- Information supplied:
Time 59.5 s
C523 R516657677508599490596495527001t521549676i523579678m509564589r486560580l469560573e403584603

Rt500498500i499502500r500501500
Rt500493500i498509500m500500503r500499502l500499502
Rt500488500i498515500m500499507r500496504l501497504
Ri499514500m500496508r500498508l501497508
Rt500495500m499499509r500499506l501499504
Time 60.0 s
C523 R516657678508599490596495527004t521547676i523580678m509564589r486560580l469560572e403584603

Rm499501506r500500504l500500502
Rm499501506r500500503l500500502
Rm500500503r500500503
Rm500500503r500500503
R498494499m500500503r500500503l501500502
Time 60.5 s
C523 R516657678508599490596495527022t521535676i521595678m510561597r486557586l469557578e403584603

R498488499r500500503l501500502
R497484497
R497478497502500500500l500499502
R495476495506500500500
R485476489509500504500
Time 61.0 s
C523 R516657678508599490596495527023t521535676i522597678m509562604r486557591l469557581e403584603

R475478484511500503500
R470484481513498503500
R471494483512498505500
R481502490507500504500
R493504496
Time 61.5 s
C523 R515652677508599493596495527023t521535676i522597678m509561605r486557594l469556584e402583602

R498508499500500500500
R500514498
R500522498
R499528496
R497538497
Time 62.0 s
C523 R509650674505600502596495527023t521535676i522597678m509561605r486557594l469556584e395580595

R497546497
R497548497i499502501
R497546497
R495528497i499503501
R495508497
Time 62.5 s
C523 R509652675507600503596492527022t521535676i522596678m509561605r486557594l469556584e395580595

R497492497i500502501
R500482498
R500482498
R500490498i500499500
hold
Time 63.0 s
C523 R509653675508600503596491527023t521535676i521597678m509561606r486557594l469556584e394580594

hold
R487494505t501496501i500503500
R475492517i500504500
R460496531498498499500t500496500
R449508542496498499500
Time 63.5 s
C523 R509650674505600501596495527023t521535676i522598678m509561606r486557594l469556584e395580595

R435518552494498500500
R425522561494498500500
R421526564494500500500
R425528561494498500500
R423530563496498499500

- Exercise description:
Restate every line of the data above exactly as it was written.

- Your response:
Time 59.5 s
C523 R516657677508599490596495527001t521549676i523579678m509564589r486560580l469560573e403584603

Rt500498500i499502500r500501500
Rt500493500i498509500m500500503r500499502l500499502
Rt500488500i498515500m500499507r500496504l501497504
Ri499514500m500496508r500498508l501497508
Rt500495500m499499509r500499506l501499504
Time 60.0 s
C523 R516657678508599490596495527004t521547676i523580678m509564589r486560580l469560572e403584603

Rm499501506r500500504l500500502
Rm499501506r500500503l500500502
Rm500500503r500500503
Rm500500503r500500503
R498494499m500500503r500500503l501500502
Time 60.5 s
C523 R516657678508599490596495527022t521535676i521595678m510561597r486557586l469557578e403584603

R498488499r500500503l501500502
R497484497
R497478497502500500500l500499502
R495476495506500500500
R485476489509500504500
Time 61.0 s
C523 R516657678508599490596495527023t521535676i522597678m509562604r486557591l469557581e403584603

R475478484511500503500
R470484481513498503500
R471494483512498505500
R481502490507500504500
R493504496
Time 61.5 s
C523 R515652677508599493596495527023t521535676i522597678m509561605r486557594l469556584e402583602

R498508499500500500500
R500514498
R500522498
R499528496
R497538497
Time 62.0 s
C523 R509650674505600502596495527023t521535676i522597678m509561605r486557594l469556584e395580595

R497546497
R497548497i499502501
R497546497
R495528497i499503501
R495508497
Time 62.5 s
C523 R509652675507600503596492527022t521535676i522596678m509561605r486557594l469556584e395580595

R497492497i500502501
R500482498
R500482498
R500490498i500499500
hold
Time 63.0 s
C523 R509653675508600503596491527023t521535676i521597678m509561606r486557594l469556584e394580594

hold
R487494505t501496501i500503500
R475492517i500504500
R460496531498498499500t500496500
R449508542496498499500
Time 63.5 s
C523 R509650674505600501596495527023t521535676i522598678m509561606r486557594l469556584e395580595

R435518552494498500500
R425522561494498500500
R421526564494500500500
R425528561494498500500
R423530563496498499500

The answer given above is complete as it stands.